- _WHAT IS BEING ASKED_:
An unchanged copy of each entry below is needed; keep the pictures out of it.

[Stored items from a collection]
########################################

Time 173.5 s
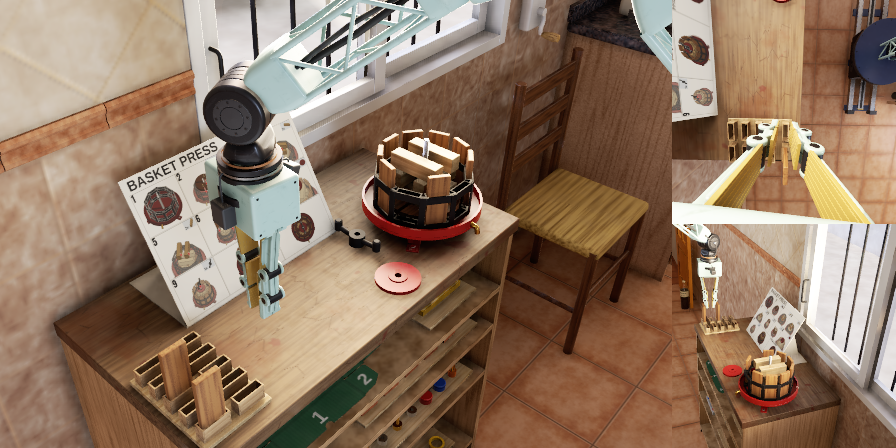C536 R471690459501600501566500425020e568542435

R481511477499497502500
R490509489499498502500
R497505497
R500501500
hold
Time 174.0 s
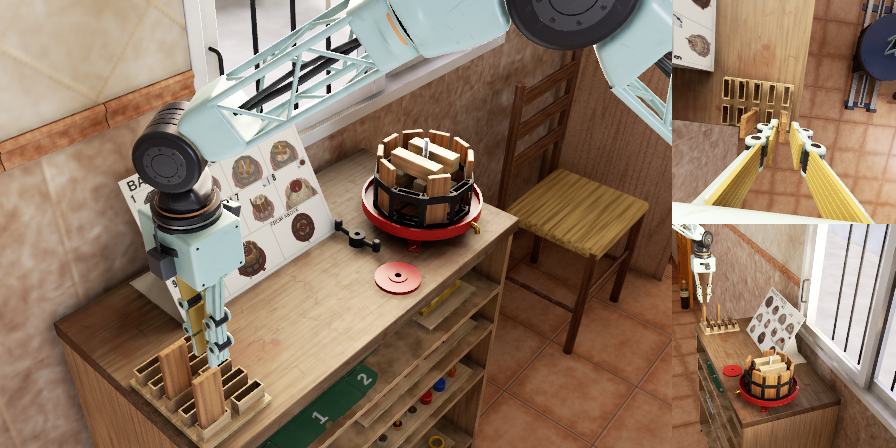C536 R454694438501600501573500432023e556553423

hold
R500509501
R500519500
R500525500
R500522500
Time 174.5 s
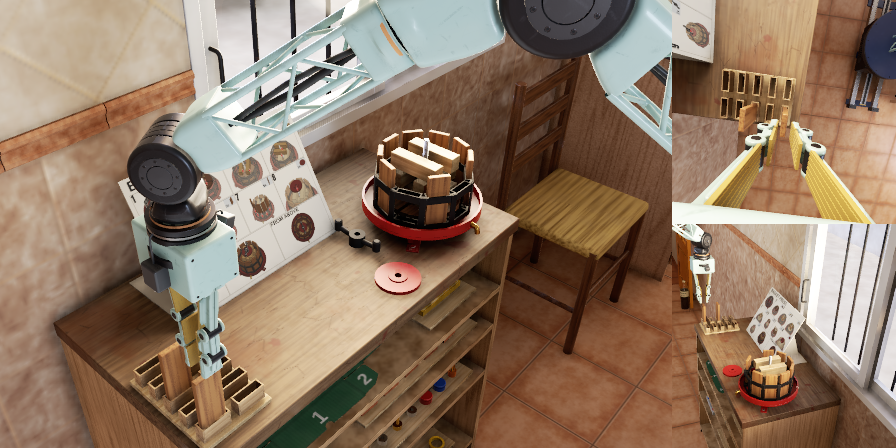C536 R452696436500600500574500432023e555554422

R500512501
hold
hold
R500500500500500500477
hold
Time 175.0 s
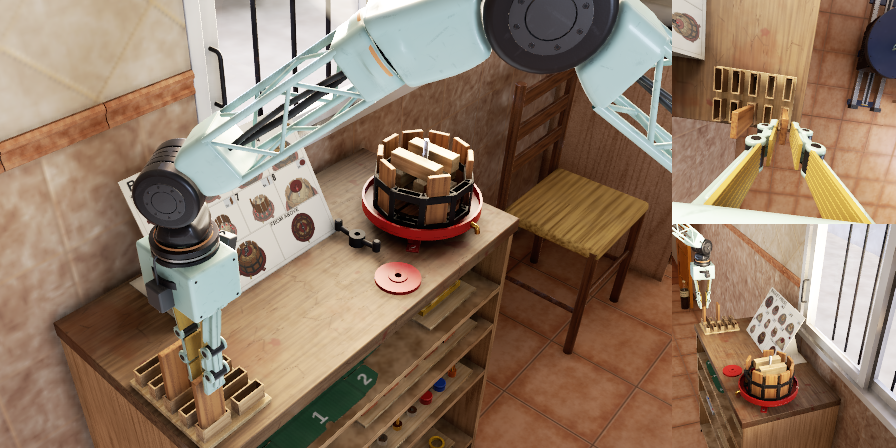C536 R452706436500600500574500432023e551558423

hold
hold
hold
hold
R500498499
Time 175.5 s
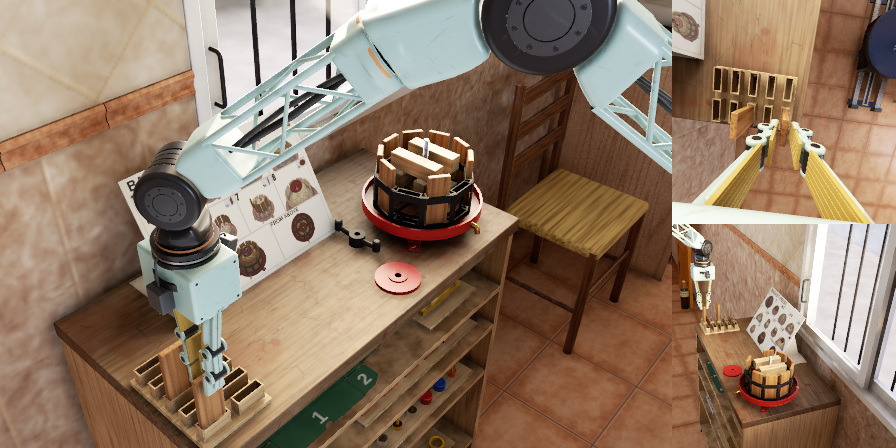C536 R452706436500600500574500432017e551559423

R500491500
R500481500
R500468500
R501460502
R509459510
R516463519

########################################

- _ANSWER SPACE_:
Time 173.5 s
C536 R471690459501600501566500425020e568542435

R481511477499497502500
R490509489499498502500
R497505497
R500501500
hold
Time 174.0 s
C536 R454694438501600501573500432023e556553423

hold
R500509501
R500519500
R500525500
R500522500
Time 174.5 s
C536 R452696436500600500574500432023e555554422

R500512501
hold
hold
R500500500500500500477
hold
Time 175.0 s
C536 R452706436500600500574500432023e551558423

hold
hold
hold
hold
R500498499
Time 175.5 s
C536 R452706436500600500574500432017e551559423

R500491500
R500481500
R500468500
R501460502
R509459510
R516463519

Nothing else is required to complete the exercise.